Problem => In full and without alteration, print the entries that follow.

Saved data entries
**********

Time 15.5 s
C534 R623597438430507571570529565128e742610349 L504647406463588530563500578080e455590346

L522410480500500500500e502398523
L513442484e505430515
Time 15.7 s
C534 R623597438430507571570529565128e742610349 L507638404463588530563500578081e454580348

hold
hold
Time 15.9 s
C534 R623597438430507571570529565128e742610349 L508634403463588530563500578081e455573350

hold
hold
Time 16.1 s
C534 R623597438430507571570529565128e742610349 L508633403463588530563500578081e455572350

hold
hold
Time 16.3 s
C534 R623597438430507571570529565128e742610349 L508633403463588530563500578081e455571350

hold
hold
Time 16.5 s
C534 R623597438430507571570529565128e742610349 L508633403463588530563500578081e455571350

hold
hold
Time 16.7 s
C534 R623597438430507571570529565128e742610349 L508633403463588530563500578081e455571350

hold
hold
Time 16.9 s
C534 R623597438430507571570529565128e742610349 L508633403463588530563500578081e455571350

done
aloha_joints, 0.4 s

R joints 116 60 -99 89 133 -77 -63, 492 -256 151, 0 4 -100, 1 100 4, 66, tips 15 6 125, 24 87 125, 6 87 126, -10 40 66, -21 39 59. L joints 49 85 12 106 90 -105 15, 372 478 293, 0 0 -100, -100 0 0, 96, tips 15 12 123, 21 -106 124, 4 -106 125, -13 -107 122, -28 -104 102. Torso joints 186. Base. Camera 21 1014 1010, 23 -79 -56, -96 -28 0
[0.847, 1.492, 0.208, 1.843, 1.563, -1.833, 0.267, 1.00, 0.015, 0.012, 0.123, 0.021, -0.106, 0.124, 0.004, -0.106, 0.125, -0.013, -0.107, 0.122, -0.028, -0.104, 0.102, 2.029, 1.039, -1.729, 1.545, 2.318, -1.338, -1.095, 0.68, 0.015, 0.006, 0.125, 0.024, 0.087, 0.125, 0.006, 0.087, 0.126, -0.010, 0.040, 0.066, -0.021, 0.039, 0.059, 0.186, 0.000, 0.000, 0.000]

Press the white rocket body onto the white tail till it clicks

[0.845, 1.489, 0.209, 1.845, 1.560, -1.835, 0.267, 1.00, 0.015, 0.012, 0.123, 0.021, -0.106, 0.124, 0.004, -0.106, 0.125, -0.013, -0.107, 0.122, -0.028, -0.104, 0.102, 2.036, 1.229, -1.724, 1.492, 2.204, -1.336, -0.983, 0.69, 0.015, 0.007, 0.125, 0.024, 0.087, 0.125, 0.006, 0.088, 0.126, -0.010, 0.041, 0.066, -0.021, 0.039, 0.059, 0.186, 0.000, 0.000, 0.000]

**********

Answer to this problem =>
Time 15.5 s
C534 R623597438430507571570529565128e742610349 L504647406463588530563500578080e455590346

L522410480500500500500e502398523
L513442484e505430515
Time 15.7 s
C534 R623597438430507571570529565128e742610349 L507638404463588530563500578081e454580348

hold
hold
Time 15.9 s
C534 R623597438430507571570529565128e742610349 L508634403463588530563500578081e455573350

hold
hold
Time 16.1 s
C534 R623597438430507571570529565128e742610349 L508633403463588530563500578081e455572350

hold
hold
Time 16.3 s
C534 R623597438430507571570529565128e742610349 L508633403463588530563500578081e455571350

hold
hold
Time 16.5 s
C534 R623597438430507571570529565128e742610349 L508633403463588530563500578081e455571350

hold
hold
Time 16.7 s
C534 R623597438430507571570529565128e742610349 L508633403463588530563500578081e455571350

hold
hold
Time 16.9 s
C534 R623597438430507571570529565128e742610349 L508633403463588530563500578081e455571350

done
aloha_joints, 0.4 s

R joints 116 60 -99 89 133 -77 -63, 492 -256 151, 0 4 -100, 1 100 4, 66, tips 15 6 125, 24 87 125, 6 87 126, -10 40 66, -21 39 59. L joints 49 85 12 106 90 -105 15, 372 478 293, 0 0 -100, -100 0 0, 96, tips 15 12 123, 21 -106 124, 4 -106 125, -13 -107 122, -28 -104 102. Torso joints 186. Base. Camera 21 1014 1010, 23 -79 -56, -96 -28 0
[0.847, 1.492, 0.208, 1.843, 1.563, -1.833, 0.267, 1.00, 0.015, 0.012, 0.123, 0.021, -0.106, 0.124, 0.004, -0.106, 0.125, -0.013, -0.107, 0.122, -0.028, -0.104, 0.102, 2.029, 1.039, -1.729, 1.545, 2.318, -1.338, -1.095, 0.68, 0.015, 0.006, 0.125, 0.024, 0.087, 0.125, 0.006, 0.087, 0.126, -0.010, 0.040, 0.066, -0.021, 0.039, 0.059, 0.186, 0.000, 0.000, 0.000]

Press the white rocket body onto the white tail till it clicks

[0.845, 1.489, 0.209, 1.845, 1.560, -1.835, 0.267, 1.00, 0.015, 0.012, 0.123, 0.021, -0.106, 0.124, 0.004, -0.106, 0.125, -0.013, -0.107, 0.122, -0.028, -0.104, 0.102, 2.036, 1.229, -1.724, 1.492, 2.204, -1.336, -0.983, 0.69, 0.015, 0.007, 0.125, 0.024, 0.087, 0.125, 0.006, 0.088, 0.126, -0.010, 0.041, 0.066, -0.021, 0.039, 0.059, 0.186, 0.000, 0.000, 0.000]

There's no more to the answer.